What’s Really Driving The GOP’s Abortion War
The economy is reeling and we’re in three wars, but Republicans across the country are focused on…abortion?
When Republicans profited from the miserable economy to sweep up huge wins in last fall’s election, most political watchers figured they knew what was coming: budget cuts, privatization of more government functions, and tax cuts for the wealthy. The push to dismantle public sector unions has been a bit of a surprise, but not a jarring one.
But what seems to have thrown everyone — save for a handful of embittered and neglected pro-choice activists — for a loop is the way Republican lawmakers at both the national and state levels have focused so intently on the uteruses of America. Republicans appear to believe that the women of America have wildly mismanaged these uteruses in the four decades since the Supreme Court gave them control over them — and now that Republicans have even a little bit of power, they’re going to bring this reign of female tyranny over uteruses to an end.
After all, the Republican House speaker, John Boehner, has identified limiting women’s access to abortion and contraception as a “top priority” — this with the economy is in tatters and the world in turmoil. Boehner’s and the GOP’s abortion fixation raises an obvious question: Why now, when there are so many other pressing issues at stake?

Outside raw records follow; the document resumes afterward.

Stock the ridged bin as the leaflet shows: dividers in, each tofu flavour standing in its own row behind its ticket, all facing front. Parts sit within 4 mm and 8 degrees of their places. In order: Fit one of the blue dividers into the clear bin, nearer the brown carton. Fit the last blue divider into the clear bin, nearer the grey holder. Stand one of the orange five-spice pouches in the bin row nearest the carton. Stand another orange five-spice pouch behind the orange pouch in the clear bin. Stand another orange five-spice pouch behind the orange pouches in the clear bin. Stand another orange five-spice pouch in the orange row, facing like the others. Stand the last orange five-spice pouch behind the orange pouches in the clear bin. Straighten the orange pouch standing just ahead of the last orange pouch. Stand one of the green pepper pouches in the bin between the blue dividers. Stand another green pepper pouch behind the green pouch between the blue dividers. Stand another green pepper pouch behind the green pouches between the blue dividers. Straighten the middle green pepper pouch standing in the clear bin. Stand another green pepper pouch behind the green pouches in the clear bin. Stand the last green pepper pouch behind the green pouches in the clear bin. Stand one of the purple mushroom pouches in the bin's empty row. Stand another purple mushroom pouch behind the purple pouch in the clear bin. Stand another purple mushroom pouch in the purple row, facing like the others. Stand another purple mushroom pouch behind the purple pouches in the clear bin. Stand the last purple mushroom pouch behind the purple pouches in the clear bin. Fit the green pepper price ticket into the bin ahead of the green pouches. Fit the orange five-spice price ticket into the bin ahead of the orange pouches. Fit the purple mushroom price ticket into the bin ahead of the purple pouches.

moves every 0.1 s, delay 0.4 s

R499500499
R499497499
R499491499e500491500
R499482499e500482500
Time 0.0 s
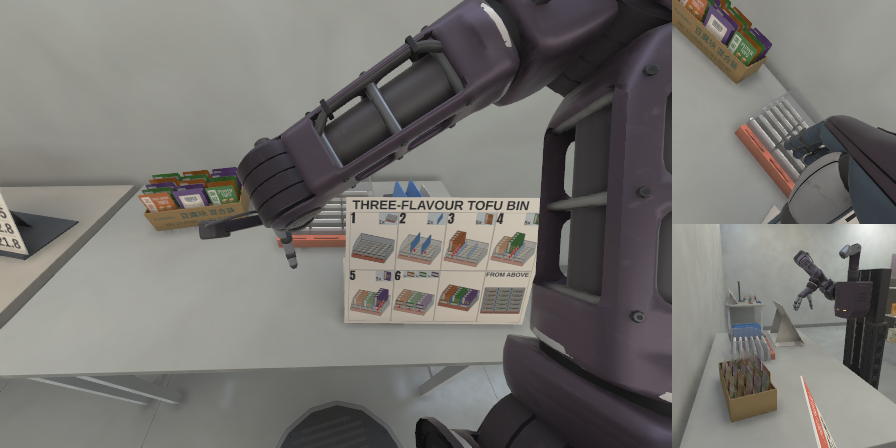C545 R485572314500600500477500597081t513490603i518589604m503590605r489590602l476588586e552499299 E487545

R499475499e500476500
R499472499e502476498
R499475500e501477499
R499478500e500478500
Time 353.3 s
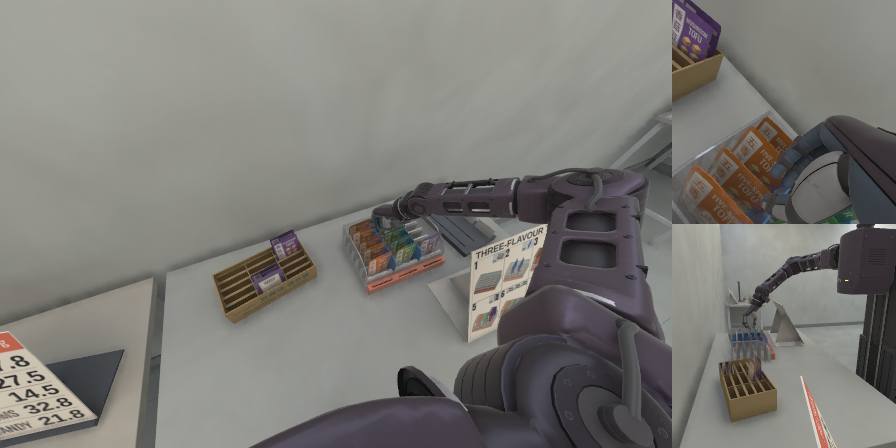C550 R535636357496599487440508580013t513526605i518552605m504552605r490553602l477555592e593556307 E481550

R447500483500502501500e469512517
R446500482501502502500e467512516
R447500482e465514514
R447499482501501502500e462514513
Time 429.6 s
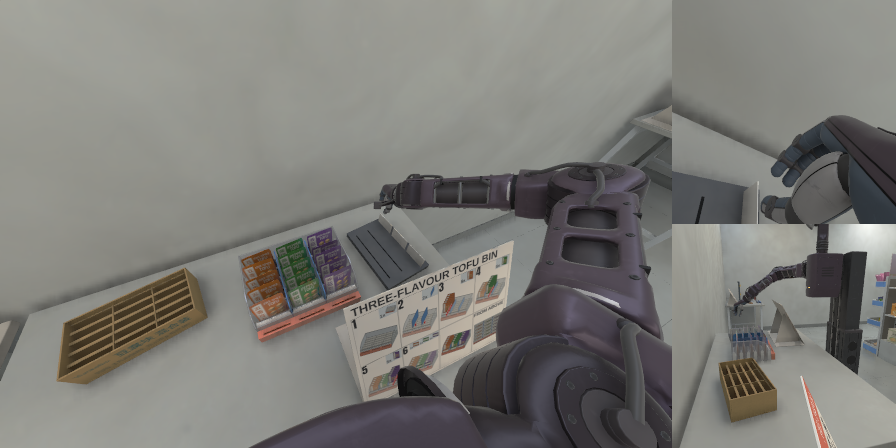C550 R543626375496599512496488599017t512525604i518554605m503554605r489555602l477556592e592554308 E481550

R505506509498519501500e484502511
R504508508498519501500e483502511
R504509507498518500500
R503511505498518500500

There isn’t just one explanation. The assault on reproductive rights is intensifying now because of a convergence of several otherwise unrelated events that have created the perfect moment for the anti-choice movement to go for the kill.
Republicans have managed to score a couple of major victories against women’s rights in the past few years. Both of the main obstacles to dismantling reproductive rights — the Supreme Court and the Democrats — have buckled under anti-choice pressure, emboldening the movement to demand even more, including rollbacks on contraception access.
In 2007, the Supreme Court, with a 5-4 vote, upheld the Partial Birth Abortion Act, which not only set a precedent of the court validating a ban on an abortion procedure necessary to preserve some women’s lives, but also introduced a new justification to limit women’s rights. Justice Anthony Kennedy argued in the majority opinion that the D&X procedure could be banned in order to save women from the possibility of regret down the road. After this ruling, anti-choice bills sprung up like weeds, many of them rooted in this same assumption that women are too silly to be trusted to make their own decisions. Waiting periods, ultrasound requirements and forced “counseling” all make accessing abortion that much harder — even as each step is dressed up as protection for women against their own flightiness and inability to make good decisions.
But the bigger victory was getting a Democratic president to sign an executive order barring insurance companies from offering abortion coverage to customers who are using federal subsidies to pay for insurance. Barack Obama signed the order under duress; there was no way to pass his healthcare reform bill without doing so. But the lesson for Republicans was clear: When it comes to reproductive rights, they don’t actually need to be in charge to get their way. If reproductive rights can be exploited to nearly derail healthcare reform while the Democrats control Congress and the presidency, think of how much leverage the issue gives them now that they’ve gained control of the U.S. House and a bunch of new statehouses.
It’s hard to overstate how much Republican energy is invested in bringing the uteruses of America under right-wing control. The House went into an anti-choice frenzy upon being sworn in in January, passing two bills that would eliminate private insurance funding for abortion, one that would dramatically cut funding for international family planning, and the Pence Amendment, which would ban Planned Parenthood from receiving any federal funding. And in case the Pence Amendment doesn’t work, the House also zeroed out all funding for Title X, which subsidizes reproductive healthcare for low-income patients, in the continuing resolution that funds the federal budget.
For the right, rolling back reproductive rights is considered a worthy goal in its own right, but since the issue could also provoke a budget showdown that could result in a government shutdown, it’s also a useful tool in their effort to force Democrats to blink. As with their push to bust unions at the state level, Republicans stand to gain electorally by wreaking havoc on the pro-choice movement and undermining its ability to get out the vote for Democrats.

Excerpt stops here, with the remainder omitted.